第46話 大統領と会談 2回目


 アメリカ連合との会談2回目の日か来た。今回ホワイトハウスの裏庭に着陸、前回帰った場所に降りる。


 出迎えはシュミットだけ、寂しくなった。

 仕方が無い、爆弾発言の連続、青天の霹靂。異星人のファーストコンタクトが人類滅亡の話だった。待遇が変わるのも当たり前。

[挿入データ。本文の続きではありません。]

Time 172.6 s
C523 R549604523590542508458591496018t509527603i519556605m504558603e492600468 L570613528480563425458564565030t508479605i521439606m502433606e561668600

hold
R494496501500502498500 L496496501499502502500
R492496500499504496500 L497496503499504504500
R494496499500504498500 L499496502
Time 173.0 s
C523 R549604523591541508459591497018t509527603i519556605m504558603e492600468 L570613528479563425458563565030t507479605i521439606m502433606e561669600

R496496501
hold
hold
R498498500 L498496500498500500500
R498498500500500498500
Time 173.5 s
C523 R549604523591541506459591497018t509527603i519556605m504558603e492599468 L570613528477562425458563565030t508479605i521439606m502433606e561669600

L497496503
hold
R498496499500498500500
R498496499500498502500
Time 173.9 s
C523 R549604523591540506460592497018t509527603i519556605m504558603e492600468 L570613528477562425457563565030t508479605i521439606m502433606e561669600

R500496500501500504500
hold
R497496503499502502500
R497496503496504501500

 ラリー大統領の天国から地獄に落ちた顔の落差を見たら、可哀想に思う。


 リリスは基本折れる必要が何もない。ライ連い比べれば、地球最大の国でも、マッチ箱の箱程度の家でしかない。

 宇宙で数万年も戦ってきた国だ。方針も明確だ、折れる必要がない。そして、多くの種族が繁栄する社会システムを持っている。地球の小さな1種族で争っている社会システムが勝てるわけがない。

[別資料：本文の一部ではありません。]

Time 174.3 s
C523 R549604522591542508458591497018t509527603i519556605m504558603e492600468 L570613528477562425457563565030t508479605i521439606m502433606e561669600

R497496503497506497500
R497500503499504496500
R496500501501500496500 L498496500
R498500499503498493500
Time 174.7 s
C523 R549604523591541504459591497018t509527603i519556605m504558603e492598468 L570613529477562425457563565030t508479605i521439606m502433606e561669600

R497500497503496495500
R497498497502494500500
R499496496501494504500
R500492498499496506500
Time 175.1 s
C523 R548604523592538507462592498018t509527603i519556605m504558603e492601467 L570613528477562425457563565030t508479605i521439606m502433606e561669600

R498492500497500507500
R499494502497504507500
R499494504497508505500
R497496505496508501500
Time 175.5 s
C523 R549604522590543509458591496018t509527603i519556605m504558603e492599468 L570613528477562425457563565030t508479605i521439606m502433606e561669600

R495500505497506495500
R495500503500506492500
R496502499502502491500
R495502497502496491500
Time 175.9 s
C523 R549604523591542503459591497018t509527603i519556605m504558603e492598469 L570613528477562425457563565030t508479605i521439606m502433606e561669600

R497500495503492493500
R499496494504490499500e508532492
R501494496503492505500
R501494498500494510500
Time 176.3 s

 私は運がいいと思う、洗練された社会システム。強力な武力を守るために使っている。強引だけど優しい。そんなライ連の一員に人類はなりたい。


 さあ、2回目の会談、アメリカ連合は何を選択するのか。


 シュミットに連れられて前回と同じ部屋に入る。

 そして、同じ顔ぶれ同じ席。


「こんいちわ皆さん、よろしくお願いします」


 入るとともに挨拶する。


 ラリー大統領が「お手柔らかに頼む」と挨拶。


 シュミットが席に着き開始の挨拶をする。


「アメリカ連合、ライトリング銀河連合 安全保障局 リリス との2回目の会談を初めます」


 続けて。リリスを見つめてシュミットが話す。


「リリス側から何か有りますか?」


「特に無い、アメリカ連合の選択と行動を聞きたい」


 シュミットは一つ一つ説明を初めた。


「では私の方から、いくつか有ります」


★★★


「まず、異物の件ですが。今後とも見つけ次第、回収し研究します。知的生命体は未知を調査するのが当然です。これに付いて何か有りますか?」


「こちらも、同様に回収を行なう」

 リリスは変わらない。


★★★


「アメリカ連合は、あなた方の対応部門を作り。調査・監視をします。連絡手段も渡しました、何か問題があれば連絡していただきたい」


「努力する。まずは、相互の信頼を高くしていく必要がある」


「努力しよう」

 とシュミットは言う。


★★★


「アメリカ連合はあなた方と対立を止め、友人になりたいと考えている。友人になる最初の1歩として、二人をアメリカ連合に来たビジター、旅行者として存在証明を出すことが出来ます。国籍ではありませんが、何かの証明を出す時に同様の証明になるようにしましょう。これで無国籍孤児よりは良いと思います。いかがですか?」


 思わずシュミットを見てにっこり微笑んでしまった。

 そしてアリスを見た。

 シュミットは続ける。


「アメリカ連合に来た友人の証明です。特別なものは何もありません。パスポートに似たものを作れるようにします。アメリカ連合も世界初の異星の友人を持った、と言うことになります」


「リリス、一歩前進だよどうかな?」


 思わずリリスに話しかける。


「それがどういった物か分からないが、アリスが喜ぶならいい。シュミットいや、ラリー大統領有難うございます」


 そうして二人はラリー大統領に頭を下げる。

 顔を上げて、静かな声でリリスは言う。


「こういった事が、信頼の積み重ねになると考えています」


 シュミットはそれを受けて。


「友人だからね、悪さはしないように心がけるし。リリスもあまり無茶は言わないでほしい」


「努力する」


「そして何か有ったら言ってほしい、友人としてできる範囲であれば協力する。大統領は忙しいから、私かアイザックによろしく」


 ニコニコしながらシュミットは続ける。


「以上が、アメリカ連合の選択と行動ですがいかがですか?」


 リリスが答える。


「私達が危惧していた、対立激化、見バレによる周辺被害、これが良い形でまとまった。そして、友人を作ることが出来た。私達から提供した情報が良い形で選択され、この会談は成功したと考えている。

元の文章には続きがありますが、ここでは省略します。